Jan 15, 2012, 6:00 PM

Post #4 of 21 (2151 views)
Permalink
Re: SOPA banner implementation [In reply to]

Erik Moeller wrote:
> On Sat, Jan 14, 2012 at 11:33 AM, MZMcBride <z [at] mzmcbride> wrote:
>> The question becomes: how will this be implemented? I assume some kind of
>> CentralNotice banner with some CSS absolute positioning or something? Is
>> that right? Or will it be part of a separate extension?
>
> What's currently under primary consideration is a CN implementation
> geo-located to US visitors. First early prototype here:
>
> http://test.wikipedia.org/?banner=blackout
>
> Messaging and design will still change, of course. We'll be doing a
> dev/design/testing/QA sprint tomorrow starting at 1PM pacific time,
> with remote participation on #wikimedia-sopa on irc.freenode.net.
>
> As for disabling, the community vote currently seems to lean against a
> simple clickthrough, but we will likely preserve some emergency access
> options, including user CSS/JSS based ones (although not necessarily
> exactly the same ones as worked during the fundraiser).

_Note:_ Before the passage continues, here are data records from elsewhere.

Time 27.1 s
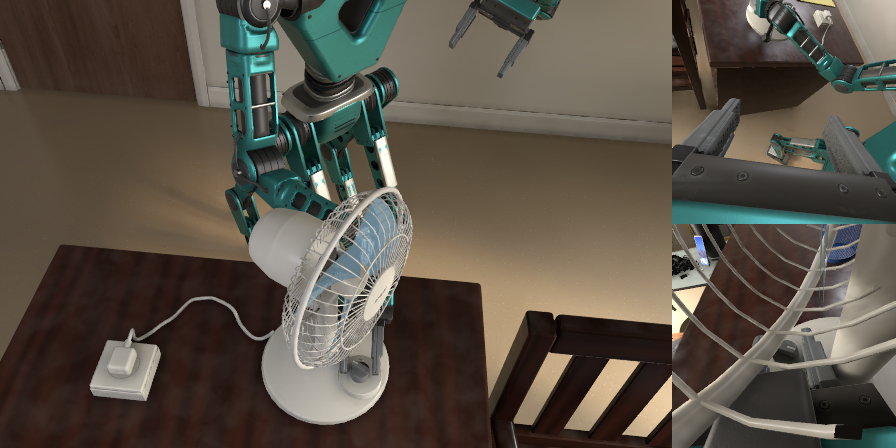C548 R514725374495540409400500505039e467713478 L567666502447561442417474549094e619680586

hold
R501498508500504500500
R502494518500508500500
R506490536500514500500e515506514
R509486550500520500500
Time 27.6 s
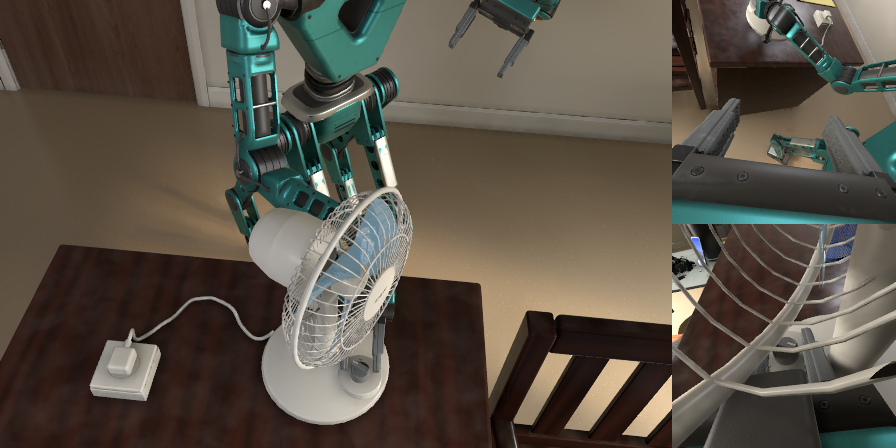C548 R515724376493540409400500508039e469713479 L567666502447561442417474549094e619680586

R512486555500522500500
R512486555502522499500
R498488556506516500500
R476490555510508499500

I don't think Wikimedia ops can be complicit in turning off editing like
that. Ops operates under the exact opposite goal, doesn't it? To ensure that
the site is continually running, accessible, functioning as much as humanly
possible?

I was under the impression that any SOPA-related action was simply going to
be an extra-large and obnoxious banner with some kind of dismissability.
Removing the ability to edit seems to cross a much larger line. Ops is
supposed to and almost always has acted as a safeguard against insane
community ideas (where insane is equivalent to pushing aside core
principles). The ability for anyone to be able to edit is a core principle.
I'd be awfully cautious about simply throwing it aside intentionally.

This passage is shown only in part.